These are commonly used to restrict access on multi-tenant Schemas (see here and here for some more)
I haven't used EclipseLink but it does look like it has good support for Multi-Tenancy as well. The DiscriminatorColumn looks like a very similar concept to Hibernate Filters.
Service Layer
I assume that you're using JAX-RS and JMS for a Service Layer. If so then you will also need to think about how you are going to pass the tenantId around and authenticate your Tenants. How are you going to prevent one tenant from accessing the REST service of another? Same thing for JMS.
UI Layer
You are going to have to hook up your login in your UI to a Bean (Hibernate or Eclipselink) that sets the TenantId for the Filter/Discriminator.
Tell us about the number and the degree of separation and customization necessary for different tenants.
If you have a small number of tenants, I would propose to create a customizable "white-label" product. This gives you the opportunity to create some specific things for one tenant without overcomplexing matters. Plus, separating the applications per tenant helps you in maintenance. We did this for a product with a handful of different tenants.
If you have many tenants, this is of course no longer practical. We did a generic version of the same product. All we did then was distinguish tenants by id after login, thus separating the data from others. But still, there was nothing to do in terms of changing the application or a layer within, the id was all what was needed to separate the data and the workflow is automatically separated by having different instances of beans or other managed objects.
There's several ways you can go with this, depending on the level of separation you want to achieve and how many concurrent tenants you want to support. At one extreme, you can create a new schema for each tenant and therefore ensure database-level isolation of data. For most practical purposes it's usually sufficient to have a logical partitioning of your data by assigning a tenant_id to every entity in your domain model and maintaining foreign-key constraints.
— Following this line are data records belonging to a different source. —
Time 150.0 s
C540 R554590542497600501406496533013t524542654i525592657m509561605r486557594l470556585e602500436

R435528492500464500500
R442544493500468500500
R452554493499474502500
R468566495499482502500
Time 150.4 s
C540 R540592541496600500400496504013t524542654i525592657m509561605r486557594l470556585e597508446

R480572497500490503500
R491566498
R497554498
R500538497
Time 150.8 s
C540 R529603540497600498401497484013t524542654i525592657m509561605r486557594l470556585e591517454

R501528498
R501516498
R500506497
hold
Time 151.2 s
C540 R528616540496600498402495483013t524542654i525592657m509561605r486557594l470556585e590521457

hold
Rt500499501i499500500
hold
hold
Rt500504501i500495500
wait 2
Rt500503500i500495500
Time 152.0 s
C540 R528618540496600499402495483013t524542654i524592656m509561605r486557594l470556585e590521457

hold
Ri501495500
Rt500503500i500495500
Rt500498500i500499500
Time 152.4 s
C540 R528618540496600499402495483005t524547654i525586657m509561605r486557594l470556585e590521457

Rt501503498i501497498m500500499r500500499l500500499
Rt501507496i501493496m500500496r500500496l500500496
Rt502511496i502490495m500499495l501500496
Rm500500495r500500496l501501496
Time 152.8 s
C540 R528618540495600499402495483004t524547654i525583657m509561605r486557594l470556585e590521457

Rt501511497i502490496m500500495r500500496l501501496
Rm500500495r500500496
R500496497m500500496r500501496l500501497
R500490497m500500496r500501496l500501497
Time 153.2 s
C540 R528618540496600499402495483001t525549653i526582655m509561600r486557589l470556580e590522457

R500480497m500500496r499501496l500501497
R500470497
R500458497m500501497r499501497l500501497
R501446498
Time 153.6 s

Of course this means you'll probably want to always pass in your current session's tenant_id to every query / finder method so that it can restrict the data set based on that. You'll want to make sure that users cannot access another tenant's data by entering a tenant id (or a entity id) that does not belong to them in url.
Go message oriented.
If you choose messaging as the strategic approach and refactor (if necessary) business logic around JMS, then other options remain viable and locally applicable.
With this approach, you pay a specific fixed cost (refactor) in your existing (single tenant) system. You then can apply approaches of various degrees of complexity, ranging from simple sharding (#Geziefer's id based association) to a full blown shared-core-schema + extended-tenant-specific-schemas approach, without impacting system architecture and additional refactoring.
You will further have orthogonal control over your system data flows via the messaging layer (applying routers, filters, special processing paths, etc.)
[edit per request]
There is nothing per se in M.T. that explicitly suggests message orientation. But as a general problem, we are looking at widening interfaces, and enriched data flows. Per an API based approach, you would need to carefully inject the appropriate the tenant discriminant in all required interfaces (e.g. methods). A message based (or alternatively a context based API approach) allows for a normative (stable) interface (e.g. message.send()) and at the same allows for explicit specialized data flows. If switching to a message based backbone is not on the table, you are strongly suggested to consider injecting a uniform context (e.g. "RequestContext") param in your APIs. This single extension should cover all your future specialization needs.
I am currently looking into converting a single-tenant Java based web-app that uses Spring, GWT, Hibernate, Jackrabbit, Hibernate Search / Lucene (among others) into a fully fledged SaaS style app.
I stumbled across an article that highlights the following 7 "things" as important changes to make to a single tenant app to make it an SaaS app:
The application must support multi-tenancy.
The application must have some level of self-service sign-up.
There must be a subscription/billing mechanism in place.
The application must be able to scale efficiently.
There must be functions in place to monitor, configure, and manage the application and tenants.
There must be a mechanism in place to support unique user identification and authentication.
There must be a mechanism in place to support some level of customization for each tenant.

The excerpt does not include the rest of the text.